A tracker fluctuating between separated and near-owner suggests its owner is moving in and out of range, they're nearby but maybe in a different room.
Common false positives
| Scenario | What you see | Why it's not a stalker |
|---|---|---|
| AirTag forgotten in a public place | Persistent separated mode | The owner lost it, not you. Walk away, the alert won't follow. |
| Neighbor's AirTag through the wall | Steady RSSI, doesn't move with you | It's static; you're moving past it. |
| AirTag in your car when you're not driving | Mostly separated | It's tagged to your vehicle, one of your own trackers. |
| Conference / co-working space trackers | Multiple trackers, all separated | High-density public spaces have lots of forgotten trackers. |
The diagnostic question: does the tracker move with you? Use Hunt to lock onto it, then check whether the same device reappears in a different location. If yes, it's following. If only one, it's stationary.
What about Apple's built-in detection?
Modern iPhones detect AirTags following you through iOS's "Items Found Moving With You" feature.
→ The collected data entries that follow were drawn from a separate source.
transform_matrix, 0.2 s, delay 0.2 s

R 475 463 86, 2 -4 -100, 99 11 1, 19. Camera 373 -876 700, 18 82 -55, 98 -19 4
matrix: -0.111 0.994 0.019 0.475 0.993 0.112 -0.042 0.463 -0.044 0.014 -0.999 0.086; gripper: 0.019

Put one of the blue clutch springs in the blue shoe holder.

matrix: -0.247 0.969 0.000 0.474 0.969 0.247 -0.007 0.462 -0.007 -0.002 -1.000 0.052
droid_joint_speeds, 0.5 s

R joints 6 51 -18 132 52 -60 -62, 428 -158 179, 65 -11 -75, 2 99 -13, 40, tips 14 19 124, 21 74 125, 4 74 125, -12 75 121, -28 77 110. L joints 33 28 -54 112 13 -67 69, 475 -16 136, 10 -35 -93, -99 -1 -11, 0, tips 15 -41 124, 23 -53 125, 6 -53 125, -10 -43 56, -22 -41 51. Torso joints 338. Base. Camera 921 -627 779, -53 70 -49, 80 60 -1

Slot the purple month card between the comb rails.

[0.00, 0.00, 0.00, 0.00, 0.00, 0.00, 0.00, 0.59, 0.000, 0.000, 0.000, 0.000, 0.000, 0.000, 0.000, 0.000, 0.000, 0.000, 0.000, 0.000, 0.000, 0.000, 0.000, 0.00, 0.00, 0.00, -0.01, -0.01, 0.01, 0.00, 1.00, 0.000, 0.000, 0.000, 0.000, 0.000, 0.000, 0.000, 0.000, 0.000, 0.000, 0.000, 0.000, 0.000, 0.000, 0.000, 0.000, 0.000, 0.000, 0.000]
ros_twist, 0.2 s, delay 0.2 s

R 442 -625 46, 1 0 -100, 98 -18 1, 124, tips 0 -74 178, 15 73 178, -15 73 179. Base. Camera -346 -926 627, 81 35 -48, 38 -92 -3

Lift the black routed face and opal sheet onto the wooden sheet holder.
AirLeak's detection is complementary, not a replacement:
| AirLeak | iOS built-in |
|---|---|
| Detects AirTag, Tile, SmartTag, FMDN | AirTag and Find My accessories only |
| Surfaces forensic detail (MACs, RSSIs, timestamps) you can read live | Just an alert |
| Works alongside any phone via the app | Requires iPhone, Apple ID |
| Includes a built-in proximity locator (Hunt) | Locates via Find My |
For Tile and SmartTag, AirLeak is one of the few tools available to consumers.
Reading the tracker's broadcast in detail
Open a tracker's device detail page. The Identifiers and Find My sections show the tracker's:
- Fingerprint (stable across MAC rotation)
- Public-key prefix (for AirTags / Find My accessories)
- Separated state and UTP (unwanted-tracking-protection) flag
- Vendor / Service UUID
Together with its persistent observation count, this is what backs the tracker alerts.
A single multi_hour_follower alert is rarely a stalker. Forgotten trackers in public places are common. If the alert fires, walk to a different location and come back. If the same tracker reappears wherever you go, that's when to act.